250it [00:20,  4.06it/s]

In [6]:
tf.reset_default_graph()

n_epochs = 50
batch_size = 30

dataset = tf.data.Dataset.from_tensor_slices((data, labels))
dataset = dataset.shuffle(buffer_size=128).repeat(n_epochs).batch(batch_size)
data_iter = dataset.make_one_shot_iterator()
x_in, y_in = data_iter.get_next()

one_hot = tf.one_hot(y_in, depth=3)

net = tf.layers.dense(
    inputs=x_in,
    units=3,
    activation=None,   
    name='dense_1'    
)

predictions = tf.argmax(net, axis=1)
true_label_idx = tf.argmax(one_hot, axis=1)
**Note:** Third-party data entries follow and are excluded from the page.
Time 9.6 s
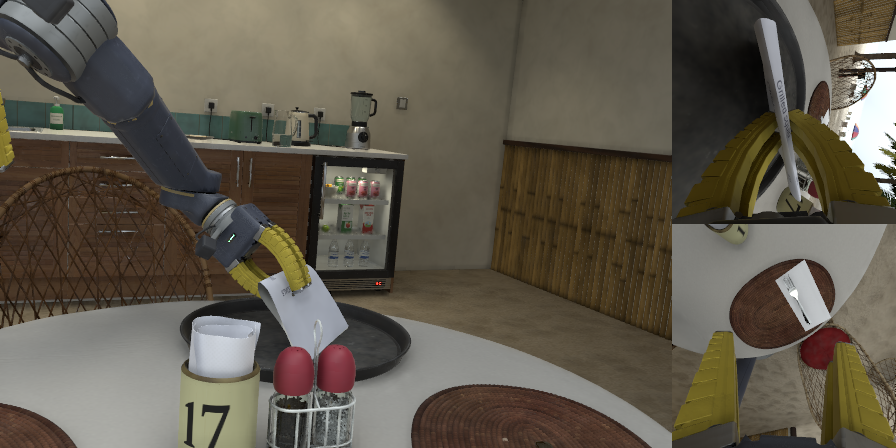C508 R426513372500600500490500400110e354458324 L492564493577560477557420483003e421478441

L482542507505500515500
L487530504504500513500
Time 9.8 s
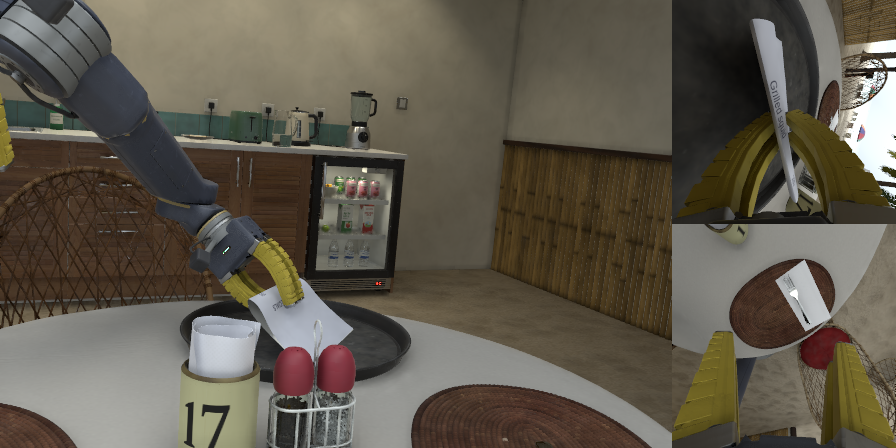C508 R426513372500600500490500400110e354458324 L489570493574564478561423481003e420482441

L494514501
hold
train_accuracy = tf.reduce_mean(
    tf.cast(
        tf.equal(predictions, true_label_idx), 
        dtype=tf.float32
    )
)
                                
loss = tf.reduce_mean(tf.nn.softmax_cross_entropy_with_logits_v2(labels=one_hot, logits=net, name='loss'))
train_op = tf.train.GradientDescentOptimizer(learning_rate=0.05).minimize(loss)

losses = []
accuracies = []

pbar = tqdm(total=n_epochs)

with tf.Session() as session:
    session.run(tf.global_variables_initializer())
    
    idx = 0
    
    while True:
        try:
            _, loss_val, acc = session.run([train_op, loss, train_accuracy])
            
            losses.append(loss_val)
            accuracies.append(acc)
            idx += 1            
            if idx % 50 == 0:
                print("Processed {} batches".format(idx)) 
            
            pbar.update(1)
            
        except tf.errors.OutOfRangeError:
            break
    
losses = pd.Series(losses)
accuracies = pd.Series(accuracies)

_, ax = plt.subplots(1, 2, figsize=(12, 4))
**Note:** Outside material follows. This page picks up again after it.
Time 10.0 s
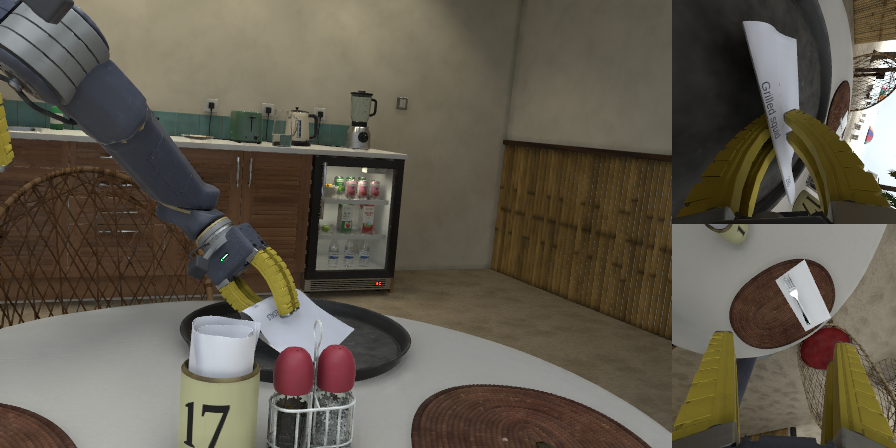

ax_0 = losses.rolling(10).mean().plot(title='Training Loss', ax=ax[0])
ax_1 = accuracies.rolling(10).mean().plot(title='Training Accuracy', ax=ax[1])


  2%|▊                                          | 1/50 [00:00<00:24,  1.99it/s]
Processed 50 batches
Processed 100 batches
100it [00:00,  2.85it/s]                                                       
Processed 150 batches
183it [00:00,  4.06it/s]
Processed 200 batches
Processed 250 batches

In [ ]: